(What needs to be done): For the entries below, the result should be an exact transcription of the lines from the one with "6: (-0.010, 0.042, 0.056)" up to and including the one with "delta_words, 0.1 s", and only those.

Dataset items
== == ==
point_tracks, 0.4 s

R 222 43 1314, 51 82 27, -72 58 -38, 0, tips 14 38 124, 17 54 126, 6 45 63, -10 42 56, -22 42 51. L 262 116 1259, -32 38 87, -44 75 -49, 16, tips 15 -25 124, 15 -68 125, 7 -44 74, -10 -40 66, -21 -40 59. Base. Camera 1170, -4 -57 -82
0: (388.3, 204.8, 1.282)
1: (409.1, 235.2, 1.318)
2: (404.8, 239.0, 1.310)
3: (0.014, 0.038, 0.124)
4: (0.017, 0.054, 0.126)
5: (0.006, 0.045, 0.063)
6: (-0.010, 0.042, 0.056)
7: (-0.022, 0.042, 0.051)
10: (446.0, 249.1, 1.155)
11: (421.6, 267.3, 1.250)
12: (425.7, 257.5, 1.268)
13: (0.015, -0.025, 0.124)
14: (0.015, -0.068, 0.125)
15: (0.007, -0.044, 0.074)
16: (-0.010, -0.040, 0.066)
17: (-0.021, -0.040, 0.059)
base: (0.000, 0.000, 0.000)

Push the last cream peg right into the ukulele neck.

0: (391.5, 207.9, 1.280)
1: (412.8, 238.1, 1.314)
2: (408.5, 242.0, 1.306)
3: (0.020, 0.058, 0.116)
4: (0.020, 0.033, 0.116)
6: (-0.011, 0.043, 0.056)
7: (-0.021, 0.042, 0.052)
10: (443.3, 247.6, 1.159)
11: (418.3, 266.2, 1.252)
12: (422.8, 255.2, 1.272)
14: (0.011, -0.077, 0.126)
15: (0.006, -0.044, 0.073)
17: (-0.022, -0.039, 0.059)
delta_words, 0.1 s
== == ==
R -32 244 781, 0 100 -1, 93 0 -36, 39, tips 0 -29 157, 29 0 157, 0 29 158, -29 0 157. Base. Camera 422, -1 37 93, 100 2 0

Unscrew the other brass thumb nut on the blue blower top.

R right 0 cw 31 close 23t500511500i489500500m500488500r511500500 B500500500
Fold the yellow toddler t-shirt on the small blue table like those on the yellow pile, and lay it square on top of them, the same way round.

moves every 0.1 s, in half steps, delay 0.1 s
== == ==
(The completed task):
6: (-0.010, 0.042, 0.056)
7: (-0.022, 0.042, 0.051)
10: (446.0, 249.1, 1.155)
11: (421.6, 267.3, 1.250)
12: (425.7, 257.5, 1.268)
13: (0.015, -0.025, 0.124)
14: (0.015, -0.068, 0.125)
15: (0.007, -0.044, 0.074)
16: (-0.010, -0.040, 0.066)
17: (-0.021, -0.040, 0.059)
base: (0.000, 0.000, 0.000)

Push the last cream peg right into the ukulele neck.

0: (391.5, 207.9, 1.280)
1: (412.8, 238.1, 1.314)
2: (408.5, 242.0, 1.306)
3: (0.020, 0.058, 0.116)
4: (0.020, 0.033, 0.116)
6: (-0.011, 0.043, 0.056)
7: (-0.021, 0.042, 0.052)
10: (443.3, 247.6, 1.159)
11: (418.3, 266.2, 1.252)
12: (422.8, 255.2, 1.272)
14: (0.011, -0.077, 0.126)
15: (0.006, -0.044, 0.073)
17: (-0.022, -0.039, 0.059)
delta_words, 0.1 s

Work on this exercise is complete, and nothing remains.